The pH of the aluminum ion-containing nitric acid solution is, for example, preferably 3.0 or less, more preferably 2.0 or less, and even more preferably 1.5 or less. Thereby, the ability of the cation exchanger to capture aluminum ions can be increased. The lower limit of the pH of the aluminum ion-containing nitric acid solution is not particularly limited, and may be, for example, -0.5 or more, -0.3 or more, or 0.0 or more.

The aluminum trapping step may be performed in a batch process or in a continuous process. When the cation exchanger is brought into contact with the aluminum ion-containing nitric acid solution in a batch process, the cation exchanger may be added to the aluminum ion-containing nitric acid solution held in the tank. At this time, the cation exchanger may be brought into contact with the nitric acid solution containing aluminum ions as it is, or a bag containing the cation exchanger that can be passed through may be immersed in the nitric acid solution containing aluminum ions, or the cation exchanger may be brought into contact with the nitric acid solution containing aluminum ions. The exchanger may be molded into a predetermined shape and immersed in a nitric acid solution containing aluminum ions so that it can be handled as a unit.

When the cation exchanger is brought into contact with the aluminum ion-containing nitric acid solution in a batch process, the amount of the cation exchanger added is, for example, appropriate in the range of 1 g/L to 100 g/L per 1 L of the aluminum ion-containing nitric acid solution. Just adjust it. The contact time between the cation exchanger and the aluminum ion-containing nitric acid solution is not particularly limited, and may be appropriately set, for example, between 5 minutes and 48 hours (preferably between 10 minutes and 24 hours). It is preferable that the cation exchanger and the aluminum ion-containing nitric acid solution be brought into contact with each other while stirring.

When the cation exchanger is brought into contact with the aluminum ion-containing nitric acid solution in a continuous process, for example, the cation exchanger may be packed in an ion exchange tower, and the aluminum ion-containing nitric acid solution may be introduced therein. The aluminum ion-containing nitric acid solution may be passed through the ion exchange tower in an upward flow, a downward flow, or a horizontal flow. The liquid passing rate at this time may be appropriately set according to the processing performance of the cation exchanger, but the space velocity (SV) is, for example, in the range of 0.1 hr ^-1 to 60 hr ^-1 (preferably 0.5 hr ^-1 to 30hr ^(-1 ) and may be adjusted as appropriate.

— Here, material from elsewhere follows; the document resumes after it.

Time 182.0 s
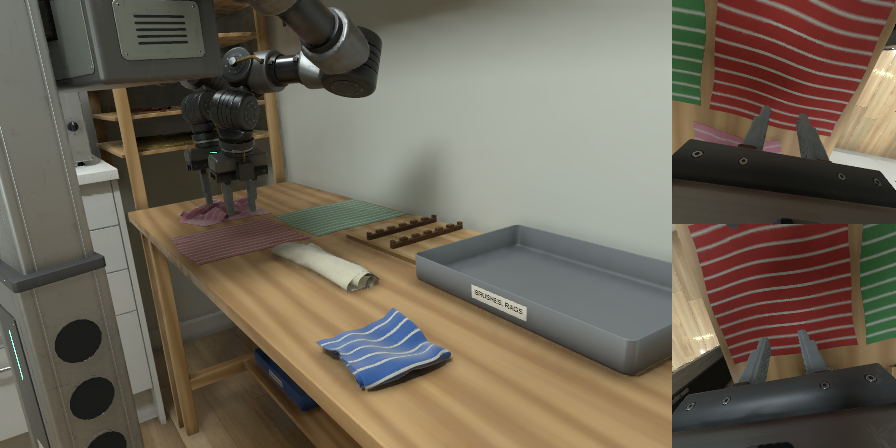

In the aluminum trapping step, aluminum ions may be removed from the aluminum ion-containing nitric acid solution by repeatedly contacting the cation exchanger with the aluminum ion-containing nitric acid solution. For example, in batch processing, the batch processing may be performed multiple times without exchanging the cation exchanger. In the continuous treatment, the aluminum ion-containing nitric acid solution may be treated, for example, at a flow rate of 3 or more, 5 or more, or 8 or more without exchanging the cation exchanger. Alternatively, the aluminum ion-containing nitric acid solution may be circulated and supplied to an ion exchange tower filled with a cation exchanger, that is, the effluent discharged from the ion exchange tower may be introduced into the ion exchange tower again, which allows the aluminum ion-containing More aluminum ions can be removed from the nitric acid solution, and a nitric acid regenerated solution with a lower aluminum ion concentration can be obtained.

The removal rate of aluminum ions from the aluminum ion-containing nitric acid solution in the aluminum trapping step may be appropriately set depending on the desired aluminum ion concentration of the nitric acid regeneration solution obtained in the aluminum trapping step. The aluminum ion concentration of the nitric acid regeneration solution obtained in the aluminum trapping step is, for example, preferably less than 0.5 g/L, more preferably 0.1 g/L or less, and even more preferably 0.05 g/L or less.

In the regeneration step, the cation exchanger used in the aluminum capture step is brought into contact with an acid solution to remove aluminum ions from the cation exchanger. At this time, in the present invention, the regeneration process is performed in two stages: a first regeneration process and a second regeneration process. Specifically, the cation exchanger is brought into contact with a first acid solution to desorb aluminum ions from the cation exchanger to obtain a first treatment liquid, and the cation exchanger is brought into contact with a second acid solution. A second regeneration step is carried out in this order to remove aluminum ions from the cation exchanger and obtain a second treatment liquid by contacting with an acid solution, using hydrochloric acid, sulfuric acid, or a mixed acid thereof as the second acid solution, The second treatment liquid is used as the first acid solution. By performing the regeneration process in this way, the acid solution used for the regeneration treatment of the cation exchanger, i.e., hydrochloric acid, sulfuric acid, or a mixed acid thereof, can be used to regenerate the cation exchanger in two stages: the second regeneration process and the first regeneration process. will come into contact with. Therefore, more aluminum ions can be contained in the acid solution used for the regeneration treatment of the cation exchanger. The cation exchanger is contacted with an acid solution in two stages, the first regeneration step and the second regeneration step, and the second regeneration step uses an acid solution with higher purity than the first regeneration step. More aluminum ions can be desorbed from the body.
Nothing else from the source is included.